Servirebbe proprio una Lizzy Goodman d’Albione che ci venga a raccontare quello che succedeva nella periferia dell’Impero, che racconti quello che facevano i Kapranos, i Tom Smith mentre esplodeva questo fenomeno revanscista new-wave e post-punk; che ci racconti di come i Maxïmo Park abbiano scovato il loro frontman in un karaoke bar di Newcastle, quando videro Paul Smith alle prese con una versione (si dice) incredibile di Superstition di Stevie Wonder e che ci racconti anche di quei due fratelli di Sunderaland, che mentre gli altri giocavano ad emulare i Gang Of Four, i Joy Division e gli Sparks, guardavano al prog e al pop jazz, scambiandosi gli strumenti come i Gentle Giant e fllirtando con gli Steely Dan e gli XTC. Totalmente fuori tempo massimo, visto cosa andava sulle copertine di NME in quel periodo, e loro, con la schizofrenia ritmica e chitarristica dei coevi, poco avevano a che spartire. Di quella cucciolata di new-wavers e post-punkers, capitanata da Franz Ferdinand, Editors, Maxïmo Park (le mosche bianche del catalogo Warp), Babyshambles, Kaiser Chiefs, British Sea Power, Departure e, in piccola parte, dai Futureheads, i Field Music erano quelli verso cui si nutrivano pochissime speranze. I fratelli Brewis, polistrumentisti eleganti e ancor di più raffinati ascoltatori, sono però lungimiranti e convinti che il tempo, da sempre il miglior giudice, gli darà ragione.

Start The Day Right

Nel 2005, quando contemporaneamente “uscivano” A Certain Trigger e You Could Have It So Much Better, i Field Music pubblicano via Memphis Industries, l’omonimo esordio. Nemesi sonora di punk e compagnia cantante, con il loro pop-jazzy-prog, i Nostri riescono a strappare consensi in patria e all’estero

«Chitarrine tirate eppure tutt’altro che ringhiose, riff di piano come piacerebbero a Tony Banks, sofisticazioni leziose che tentano di sublimare le carte del prog e del pop inglesi, manna che quasi giunge con Like When You Meet Someone Else, dove il bilanciamento tra melodia e arrangiamento manca di un soffio il miracolo» (dalla nostra recensione del 2005)

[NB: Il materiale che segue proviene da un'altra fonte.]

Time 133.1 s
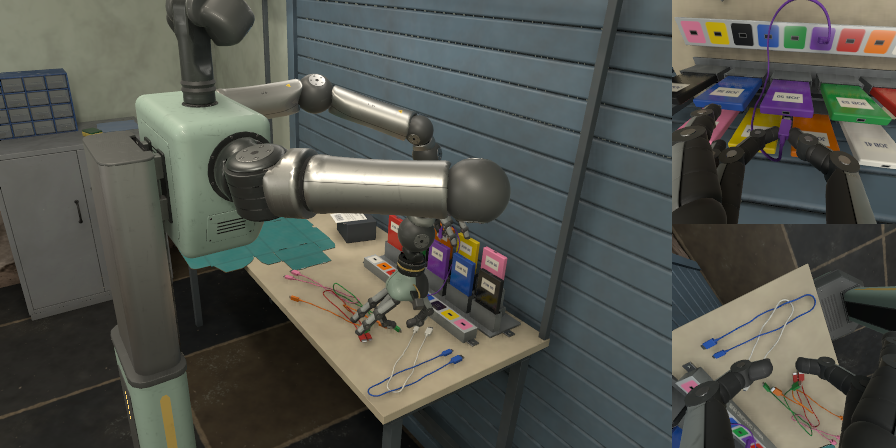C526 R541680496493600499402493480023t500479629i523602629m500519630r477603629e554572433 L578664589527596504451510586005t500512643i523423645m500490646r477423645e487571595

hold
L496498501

In realtà, in quell’album sì acerbo e a volte un po’ troppo pretenzioso, i prodromi di quelli che i Field Music diventeranno ci sono tutti. E ci sono anche le canzoni: l’iniziale If Only The Moon Were Up, Luck Is a Fine Thing (occhi a cuore a profusione e bacetti a Peter Gabriel e ai Genesis), 17, Got To Write a Letter e You’re So Pretty sono canzoni belle, che funzionano e che sembrano uscite dai cuori e dalle mani di una band fatta e finita, non di una agli esordi.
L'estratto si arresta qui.